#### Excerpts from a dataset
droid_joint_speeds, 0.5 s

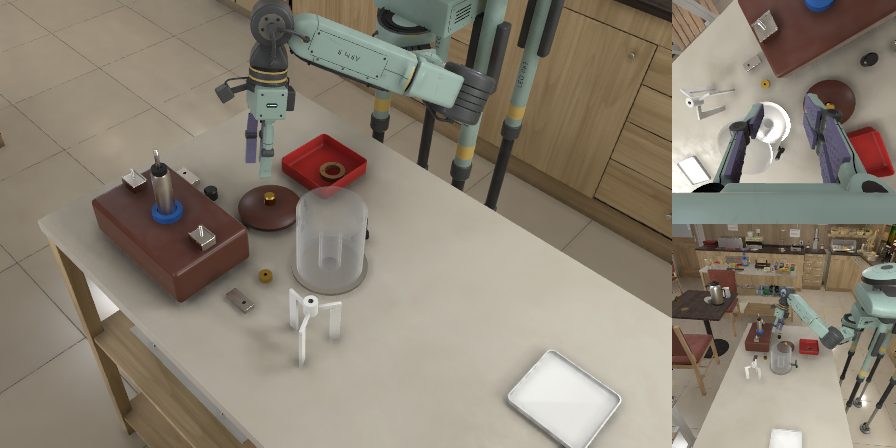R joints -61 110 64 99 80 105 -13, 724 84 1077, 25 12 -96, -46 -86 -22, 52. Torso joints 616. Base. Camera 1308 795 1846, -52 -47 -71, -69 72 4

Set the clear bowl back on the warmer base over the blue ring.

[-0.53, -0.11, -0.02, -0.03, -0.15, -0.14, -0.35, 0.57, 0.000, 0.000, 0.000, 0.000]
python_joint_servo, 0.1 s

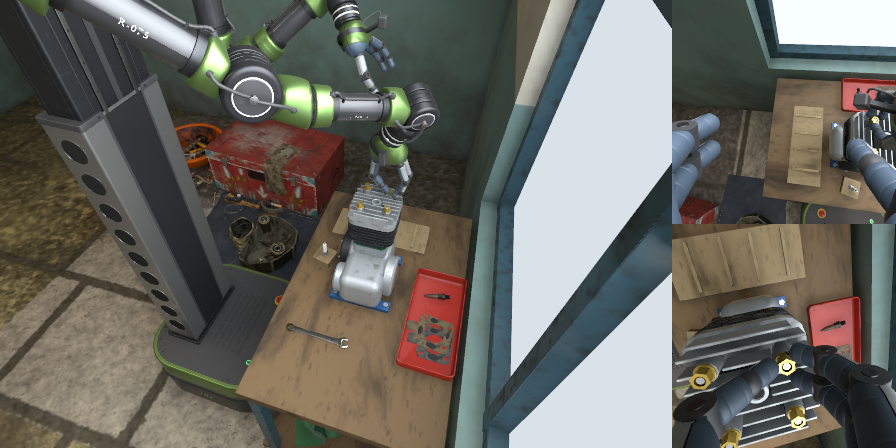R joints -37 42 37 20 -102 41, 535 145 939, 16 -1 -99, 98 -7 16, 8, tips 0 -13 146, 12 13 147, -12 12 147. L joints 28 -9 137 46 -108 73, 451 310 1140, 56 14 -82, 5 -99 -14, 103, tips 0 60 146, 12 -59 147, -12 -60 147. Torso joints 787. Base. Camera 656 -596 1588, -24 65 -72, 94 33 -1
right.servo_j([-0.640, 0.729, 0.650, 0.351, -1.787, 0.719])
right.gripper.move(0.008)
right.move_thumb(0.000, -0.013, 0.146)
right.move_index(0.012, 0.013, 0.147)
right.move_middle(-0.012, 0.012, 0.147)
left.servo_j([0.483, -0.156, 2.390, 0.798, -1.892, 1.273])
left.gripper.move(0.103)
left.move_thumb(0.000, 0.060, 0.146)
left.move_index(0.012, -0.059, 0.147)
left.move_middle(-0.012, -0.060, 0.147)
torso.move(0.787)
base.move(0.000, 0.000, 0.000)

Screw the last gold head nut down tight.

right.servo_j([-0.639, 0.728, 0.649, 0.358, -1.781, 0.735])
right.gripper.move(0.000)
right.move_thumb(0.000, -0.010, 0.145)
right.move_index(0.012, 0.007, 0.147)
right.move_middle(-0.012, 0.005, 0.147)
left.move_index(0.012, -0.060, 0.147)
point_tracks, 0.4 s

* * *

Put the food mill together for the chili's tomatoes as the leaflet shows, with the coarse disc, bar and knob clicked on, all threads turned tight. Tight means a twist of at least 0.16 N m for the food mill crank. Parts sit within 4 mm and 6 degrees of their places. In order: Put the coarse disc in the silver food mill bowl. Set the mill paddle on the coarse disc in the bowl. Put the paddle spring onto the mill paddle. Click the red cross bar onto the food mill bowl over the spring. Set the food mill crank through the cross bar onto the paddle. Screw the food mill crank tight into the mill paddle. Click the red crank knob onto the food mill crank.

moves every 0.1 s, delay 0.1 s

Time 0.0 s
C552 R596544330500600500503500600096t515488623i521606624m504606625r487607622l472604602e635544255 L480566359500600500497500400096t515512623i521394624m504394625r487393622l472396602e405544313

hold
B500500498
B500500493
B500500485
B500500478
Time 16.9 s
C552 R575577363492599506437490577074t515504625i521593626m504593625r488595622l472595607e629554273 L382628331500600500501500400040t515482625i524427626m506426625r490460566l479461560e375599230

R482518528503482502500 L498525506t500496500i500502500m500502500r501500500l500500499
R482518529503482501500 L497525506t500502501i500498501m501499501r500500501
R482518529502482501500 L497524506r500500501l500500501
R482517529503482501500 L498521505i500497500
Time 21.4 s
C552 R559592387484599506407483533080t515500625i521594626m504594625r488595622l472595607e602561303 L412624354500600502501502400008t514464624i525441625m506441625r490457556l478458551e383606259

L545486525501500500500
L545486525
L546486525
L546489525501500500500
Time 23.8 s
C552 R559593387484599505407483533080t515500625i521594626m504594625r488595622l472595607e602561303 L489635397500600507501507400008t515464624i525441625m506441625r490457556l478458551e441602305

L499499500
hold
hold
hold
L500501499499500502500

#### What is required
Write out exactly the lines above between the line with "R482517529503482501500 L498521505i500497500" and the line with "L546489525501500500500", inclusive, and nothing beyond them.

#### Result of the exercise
R482517529503482501500 L498521505i500497500
Time 21.4 s
C552 R559592387484599506407483533080t515500625i521594626m504594625r488595622l472595607e602561303 L412624354500600502501502400008t514464624i525441625m506441625r490457556l478458551e383606259

L545486525501500500500
L545486525
L546486525
L546489525501500500500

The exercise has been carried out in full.